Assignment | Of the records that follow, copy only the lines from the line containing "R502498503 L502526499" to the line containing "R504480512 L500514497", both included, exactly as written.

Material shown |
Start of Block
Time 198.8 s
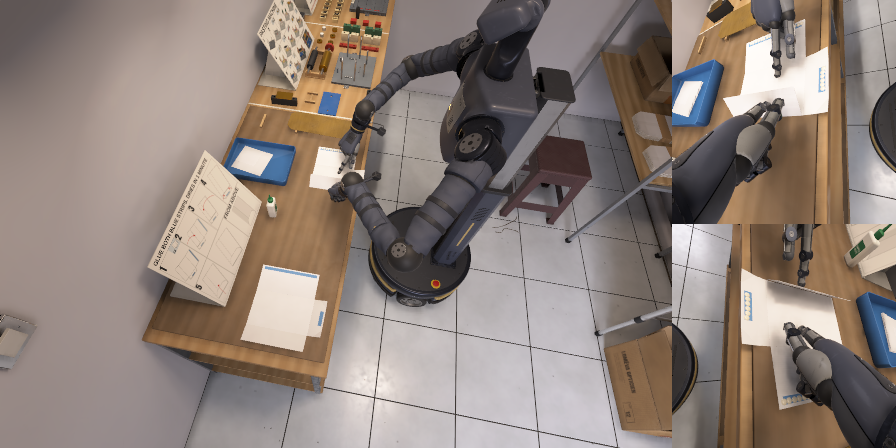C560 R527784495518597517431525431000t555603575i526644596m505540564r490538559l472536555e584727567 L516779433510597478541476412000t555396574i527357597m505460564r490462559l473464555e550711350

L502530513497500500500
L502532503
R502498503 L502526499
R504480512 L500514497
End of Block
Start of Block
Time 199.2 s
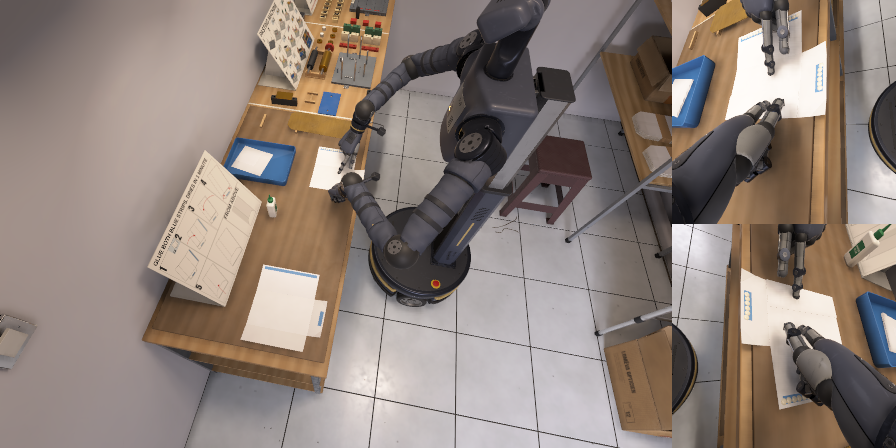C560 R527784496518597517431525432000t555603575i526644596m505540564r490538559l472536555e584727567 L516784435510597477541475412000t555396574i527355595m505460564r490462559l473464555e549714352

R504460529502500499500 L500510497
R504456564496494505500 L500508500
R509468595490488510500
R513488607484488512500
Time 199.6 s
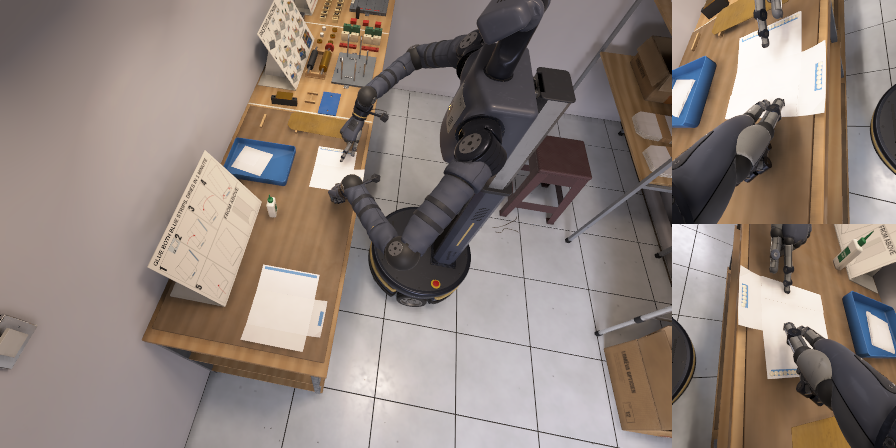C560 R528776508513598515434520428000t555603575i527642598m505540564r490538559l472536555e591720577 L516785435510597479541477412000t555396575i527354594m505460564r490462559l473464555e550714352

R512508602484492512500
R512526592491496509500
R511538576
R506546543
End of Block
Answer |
R502498503 L502526499
R504480512 L500514497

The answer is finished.